|British Prime Minister David Cameron|
LONDON. British Prime Minister David Cameron said Tuesday that the international community must not let Libyan leader Moammer Gaddafi murder his own people.
"It is not acceptable to have a situation where Colonel Gaddafi can be murdering his own people, using aeroplanes and helicopter gunships and the like.
"We have to plan now to make sure that if it happens we can do something to stop it," Cameron said in a joint press conference with Afghan President Hamid Karzai dominated by events in Libya.
The prime minister said the need to protect Libyan civilians from attack was why he had asked his military chiefs to look into the possibility of imposing a no-fly zone over Libya.
"It's right for us to plan and look at plans for a no-fly zone," he said.
"We should also be making contact with, getting a greater understanding of, the opposition forces that are now in Benghazi and in control of quite a lot of the country.
"We are trying to step up our contact with them so we can know them better and what their intentions are."
But he added: "I don't think we should go beyond that for now."

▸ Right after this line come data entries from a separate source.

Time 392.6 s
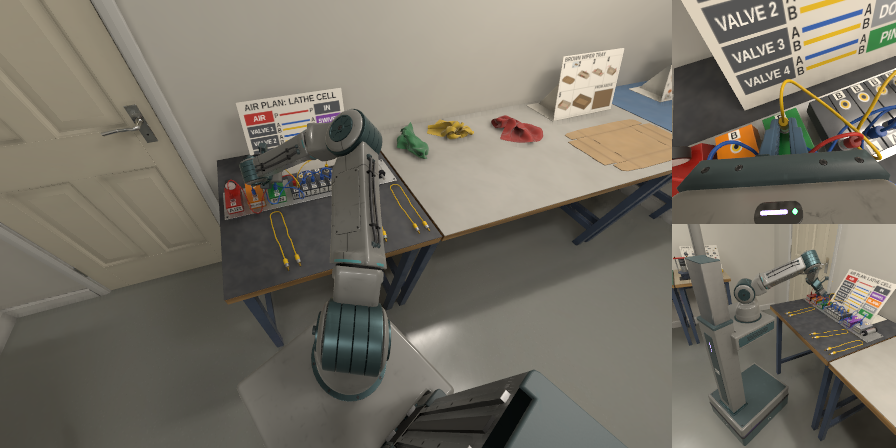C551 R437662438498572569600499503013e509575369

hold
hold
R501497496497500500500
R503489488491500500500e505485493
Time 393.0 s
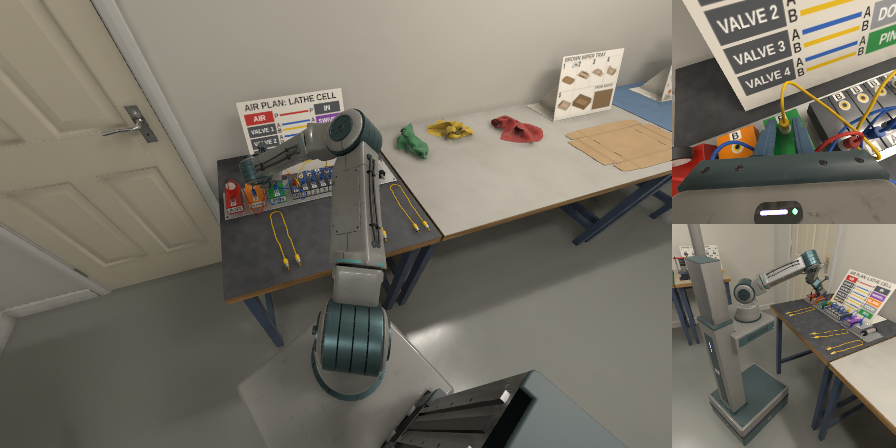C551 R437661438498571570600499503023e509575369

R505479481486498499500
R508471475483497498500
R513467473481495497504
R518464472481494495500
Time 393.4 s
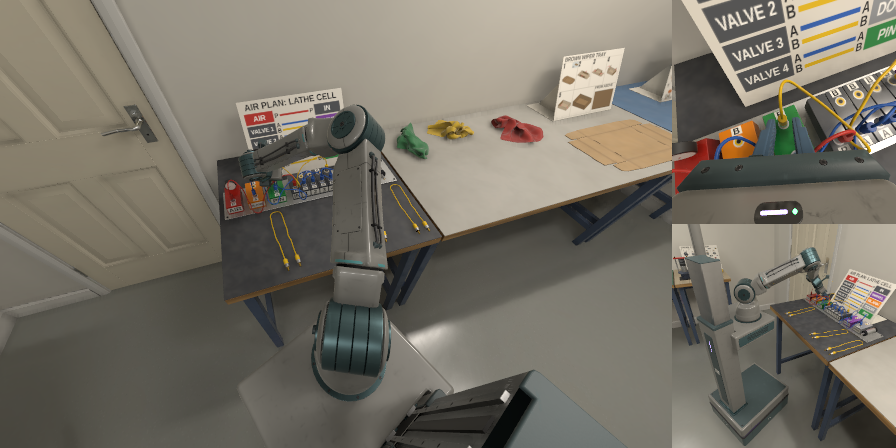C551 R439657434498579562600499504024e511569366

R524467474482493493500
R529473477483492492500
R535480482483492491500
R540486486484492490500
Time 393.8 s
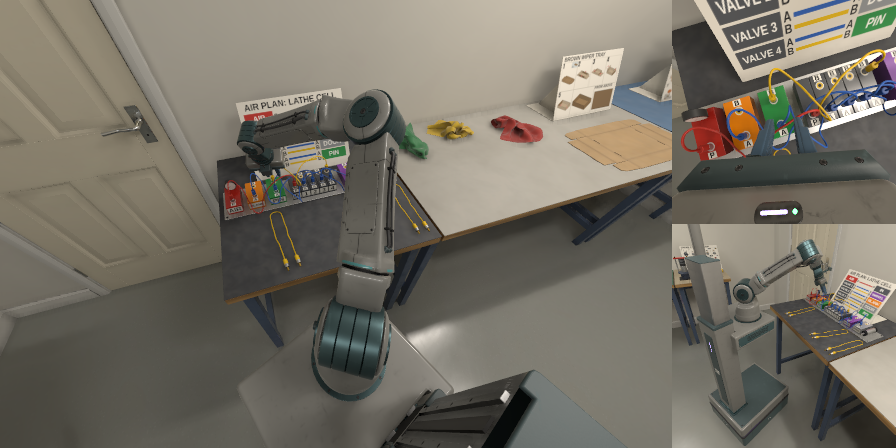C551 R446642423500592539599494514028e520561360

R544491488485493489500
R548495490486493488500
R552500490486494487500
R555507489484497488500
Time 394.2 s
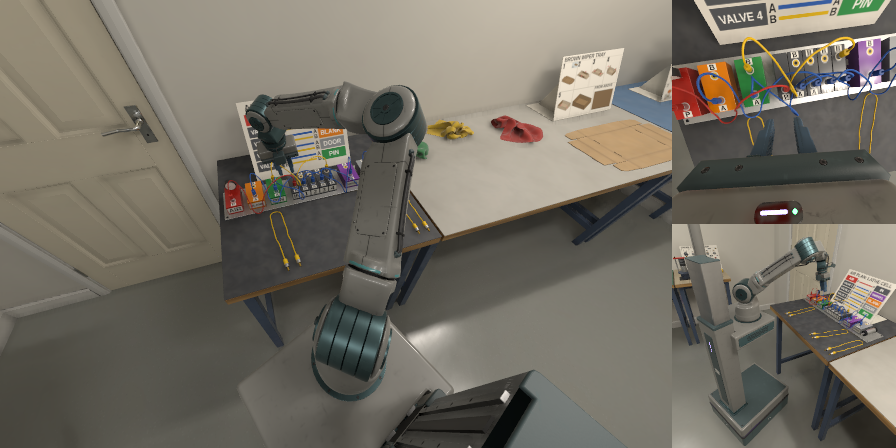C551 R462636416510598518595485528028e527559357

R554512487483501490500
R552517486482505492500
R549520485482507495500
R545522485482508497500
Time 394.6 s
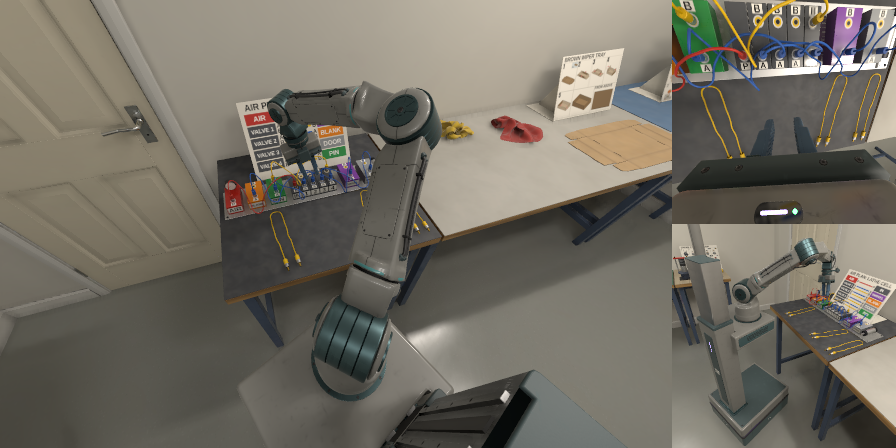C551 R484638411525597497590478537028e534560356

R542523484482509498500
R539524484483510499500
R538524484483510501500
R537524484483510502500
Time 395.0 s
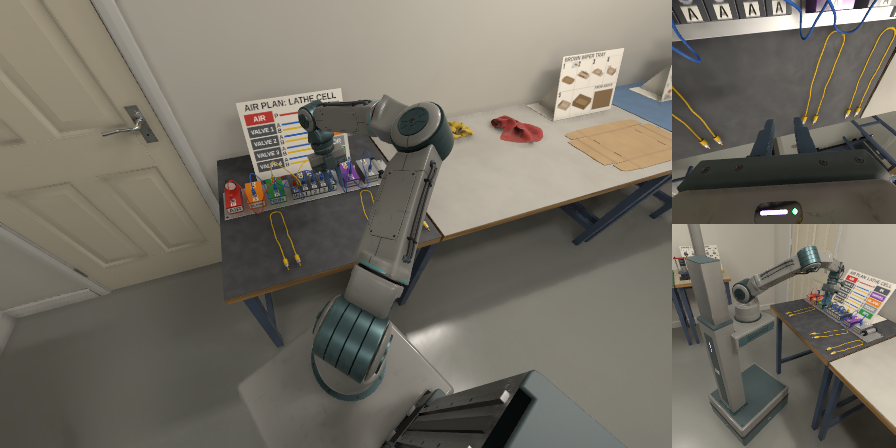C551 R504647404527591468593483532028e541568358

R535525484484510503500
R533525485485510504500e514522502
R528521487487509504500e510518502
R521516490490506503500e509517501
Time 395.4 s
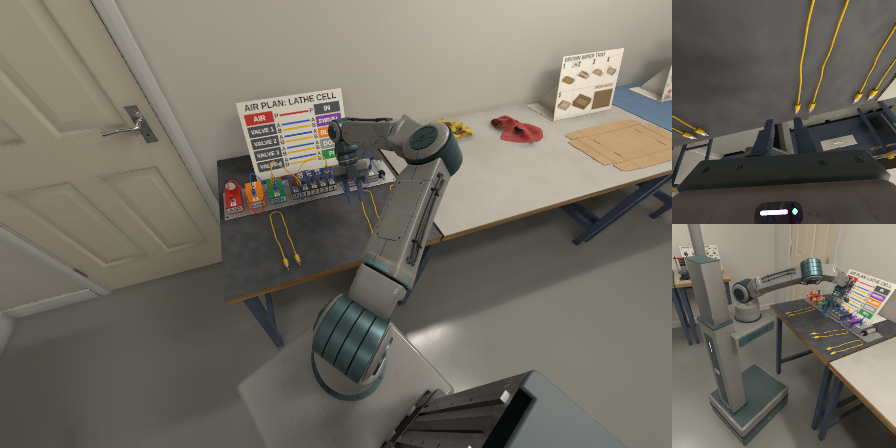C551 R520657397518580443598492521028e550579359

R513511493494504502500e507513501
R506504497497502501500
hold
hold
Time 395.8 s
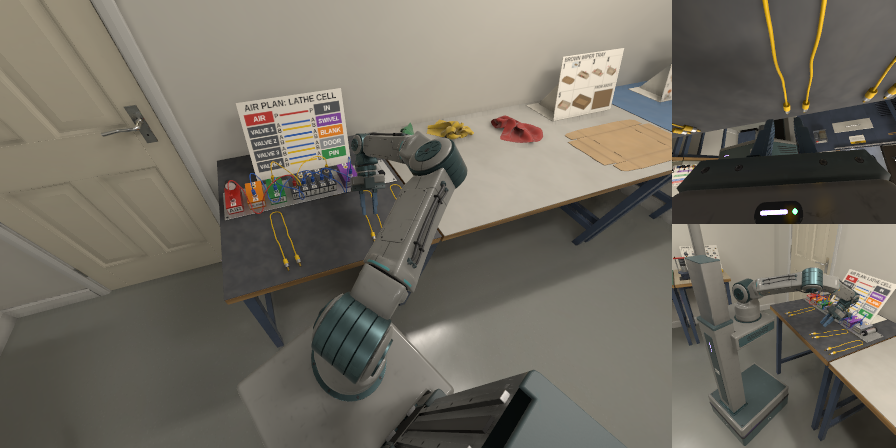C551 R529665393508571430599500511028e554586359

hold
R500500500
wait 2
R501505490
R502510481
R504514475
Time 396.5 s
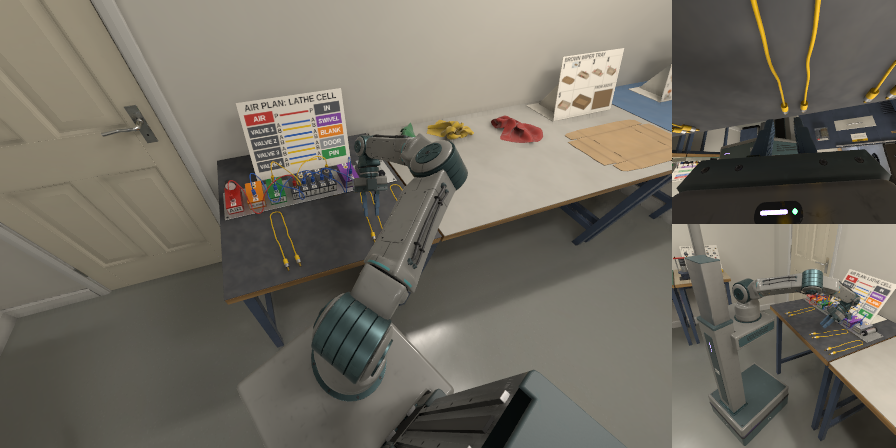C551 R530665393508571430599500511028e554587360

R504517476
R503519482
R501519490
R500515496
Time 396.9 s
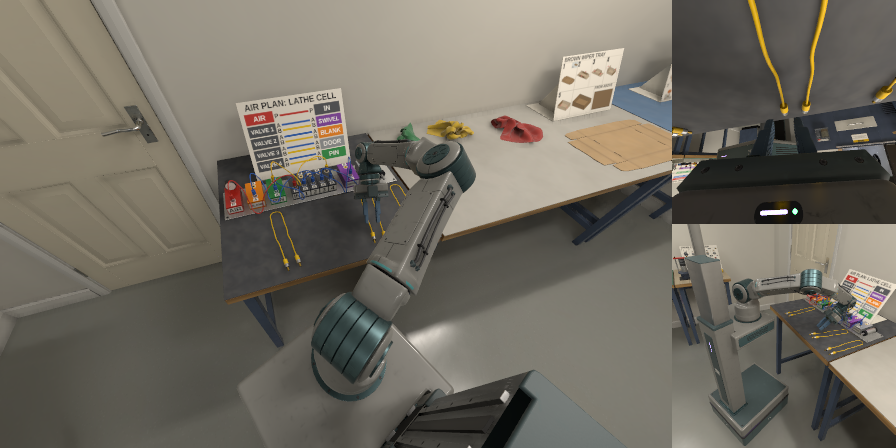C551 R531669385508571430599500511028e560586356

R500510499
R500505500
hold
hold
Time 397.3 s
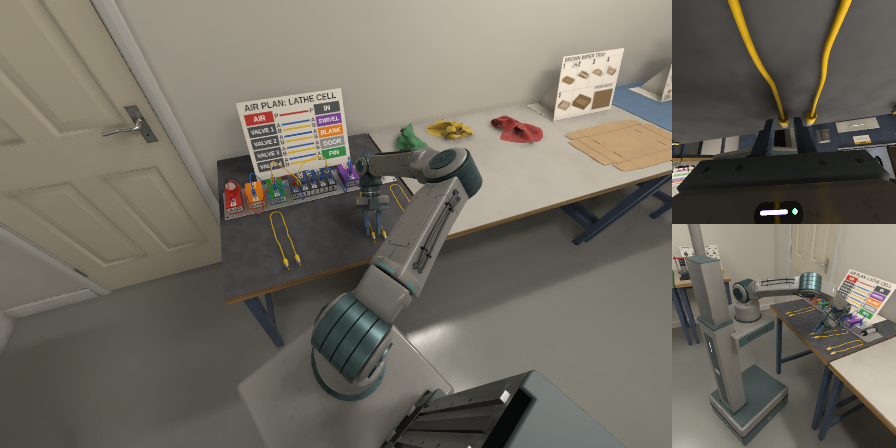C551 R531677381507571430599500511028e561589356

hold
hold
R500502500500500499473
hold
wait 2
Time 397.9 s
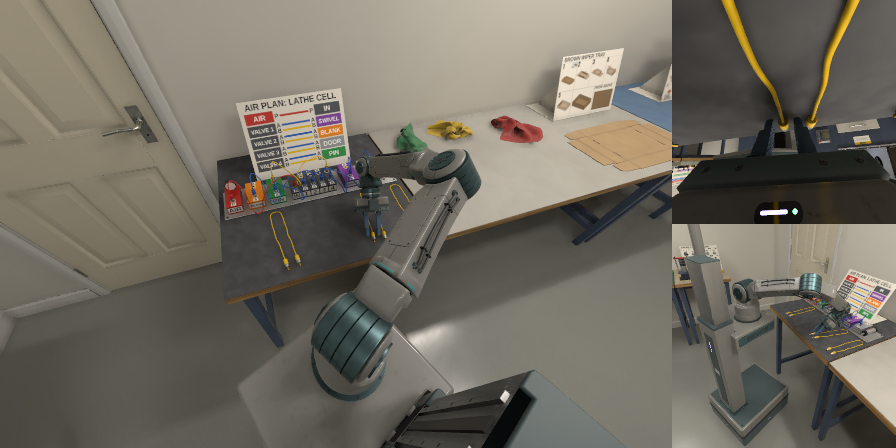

Cameron was asked to compare the Libyan revolt to the end of the first Gulf War in 1991 when Shiites in southern Iraq rose up against Saddam Hussein, encouraged by the West, but were ultimately left to their fate and brutally crushed.
The prime minister said: "We mustn't let that happen in Libya and I think there are some very immediate dangers of what Colonel Gaddafi could do to his own people."
Cameron said there were political and legal difficulties with taking action against Gaddafi's regime but stressed that should not stop the international community from planning ahead for bringing the crisis to a swift end.
Britain and its allies must do "everything we can to isolate and starve that regime of money and support," he said.
"The next stage in our planning must be, tragically, planning for the humanitarian difficulties, potential humanitarian crises there could be. Let us hope this doesn't happen."
He added: "We should see the whole of what is happening in North Africa and the Middle East as an opportunity."
The West should try to ensure "this is a democratic awakening and not a time of risk and difficulty".